The right-hander had a 7–6, 3.29 record for the 2006–2007 Venados, finishing 6th in the LMP in ERA. He was smacked around in the 2007 Caribbean Series, going 0–2 with a 12.79 ERA, twice losing to the champion Águilas Cibaeñas. In the 2007 Pan American Games, Ortega allowed five baserunners but only one run in 2 2/3 IP, striking out three in two relief stints.

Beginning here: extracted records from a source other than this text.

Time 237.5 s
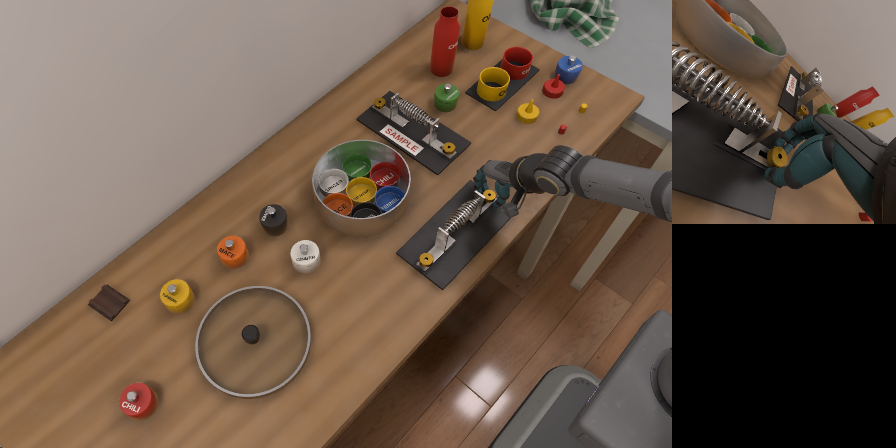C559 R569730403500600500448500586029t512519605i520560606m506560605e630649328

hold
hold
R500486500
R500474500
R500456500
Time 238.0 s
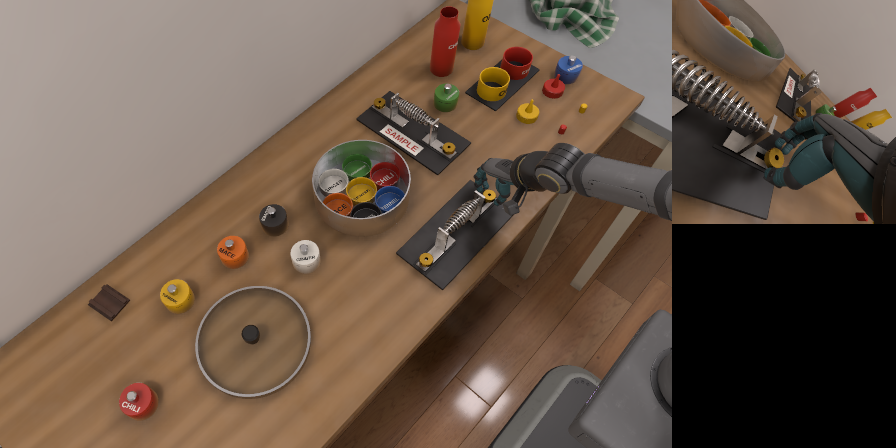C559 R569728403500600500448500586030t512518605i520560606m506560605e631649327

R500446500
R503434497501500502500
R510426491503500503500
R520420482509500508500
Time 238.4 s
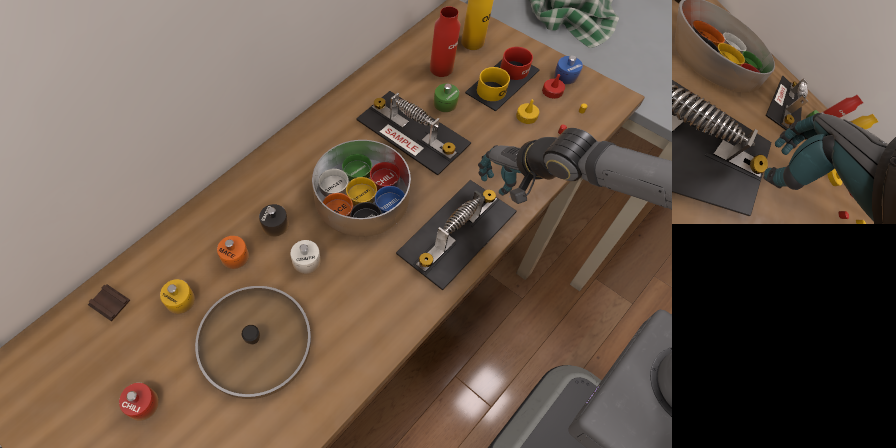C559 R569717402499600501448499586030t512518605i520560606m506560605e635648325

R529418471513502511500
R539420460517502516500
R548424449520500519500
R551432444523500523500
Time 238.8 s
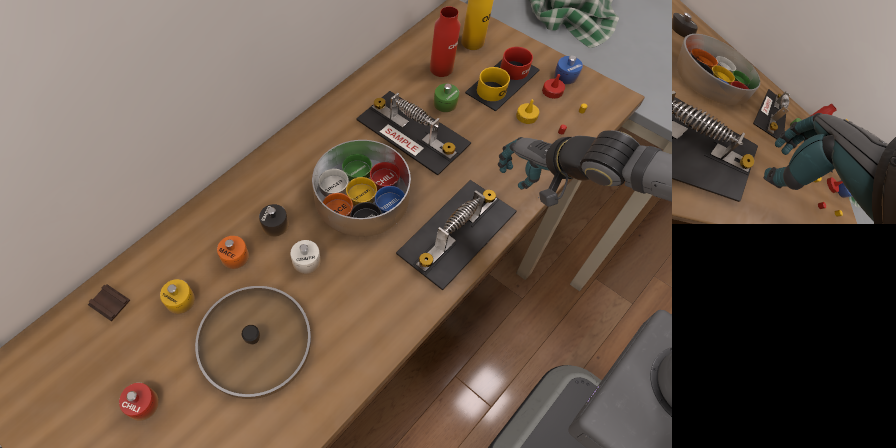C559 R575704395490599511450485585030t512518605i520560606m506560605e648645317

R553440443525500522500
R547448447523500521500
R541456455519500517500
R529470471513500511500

With the Tigres de Quintana Roo in 2007, Ortega posted a mark of 12–3, 2.38 with only 91 hits and 28 walks in 113 1/3 innings. He lost Pitcher of the Year honors to Nerio Rodríguez. He went 5–4 with a 2.86 ERA for Mazaltan in 2007–2008, walking 20 and allowing 75 hits in 94 1/3 innings.

In the 2008 Final Olympic Qualification Tournament, the 31-year-old was 1–1 with a 3.18 ERA. He took the loss against Taiwan but then shut down Germany to win a pitching duel with Enorbel Márquez.

Ortega went 11–5 with a 3.05 ERA for the 2008 Tigres, with 28 walks in 121 innings. He was 10th in the league in ERA and tied for fifth in wins. He topped 100 career wins. In the 2008 Americas Baseball Cup, Pablo went 2–0 with a 0.84 ERA, again finishing 10th in ERA, while tying for 8th in wins. He led the event with 3 wild pitches.

For Mazatlán in the 2009 Caribbean Series, he started a win over the Ponce Lions but got a no-decision; he allowed one run in 6 1/3 IP despite nine hits and three walks. Ortega allowed 5 runs in 4 2/3 IP in the 2009 World Baseball Classic. He lasted just two innings in his only start, against Cuba. For the summer of 2009, Pablo was 13–5 with a 3.19 ERA for Quintana Roo. He tied Roberto Ramírez for second in the Mexican League in wins, behind Andres Meza. He was also 7th in ERA.

Ortega was 1–1 with a 4.00 ERA in the 2010 Caribbean Series, doing well in a win over the Leones del Caracas but struggling in a loss to the Indios de Mayagüez. He had a rough summer at 2–6, 8.24 in 2010. He started 2011 back in form (10-3, 3.29) with the Tigres de Quintana Roo. On July 24, 2011, he threw a no-hitter against the Rojos del Águila de Veracruz, keeping a perfect game until he issued a walk with one out in the 9th.